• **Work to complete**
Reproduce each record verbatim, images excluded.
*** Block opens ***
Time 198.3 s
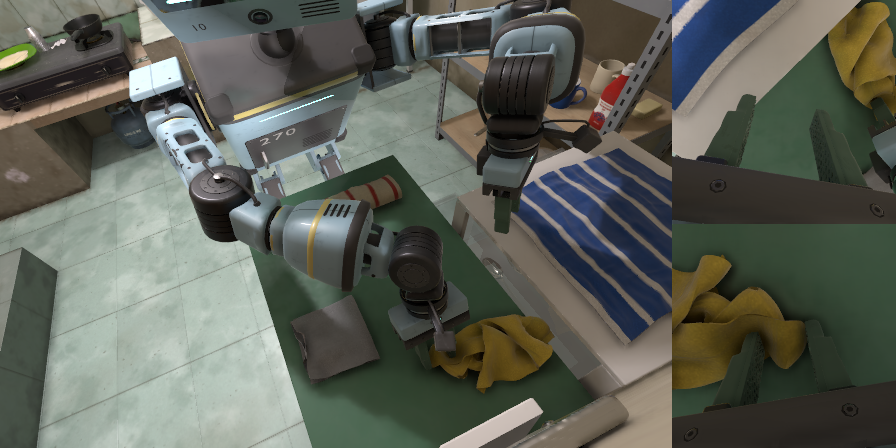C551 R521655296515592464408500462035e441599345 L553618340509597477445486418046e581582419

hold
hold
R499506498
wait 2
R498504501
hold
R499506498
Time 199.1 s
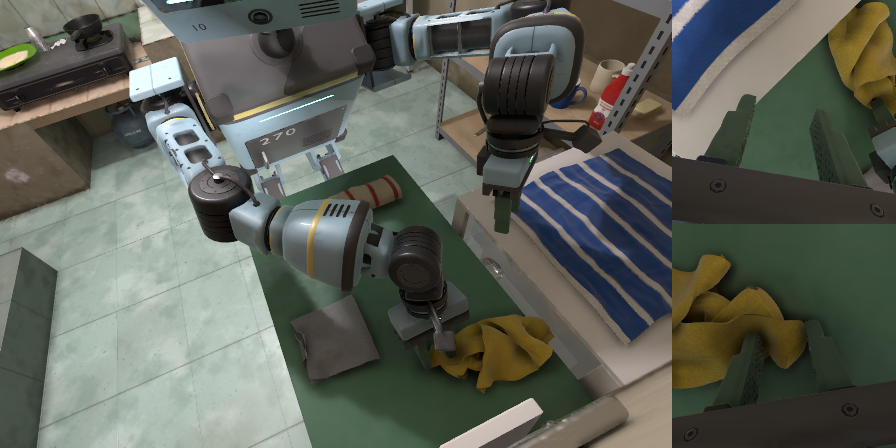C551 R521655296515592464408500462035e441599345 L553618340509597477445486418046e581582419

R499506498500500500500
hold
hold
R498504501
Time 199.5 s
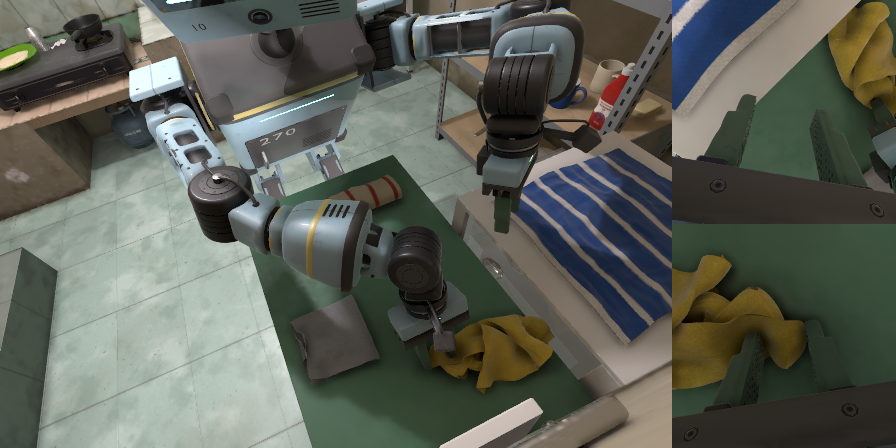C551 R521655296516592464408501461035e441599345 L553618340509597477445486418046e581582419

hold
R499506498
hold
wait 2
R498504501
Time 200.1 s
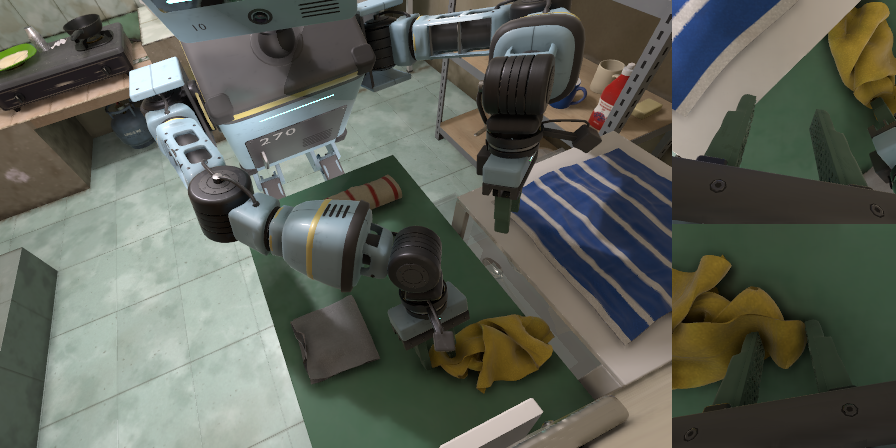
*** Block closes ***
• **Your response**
Time 198.3 s
C551 R521655296515592464408500462035e441599345 L553618340509597477445486418046e581582419

hold
hold
R499506498
wait 2
R498504501
hold
R499506498
Time 199.1 s
C551 R521655296515592464408500462035e441599345 L553618340509597477445486418046e581582419

R499506498500500500500
hold
hold
R498504501
Time 199.5 s
C551 R521655296516592464408501461035e441599345 L553618340509597477445486418046e581582419

hold
R499506498
hold
wait 2
R498504501
Time 200.1 s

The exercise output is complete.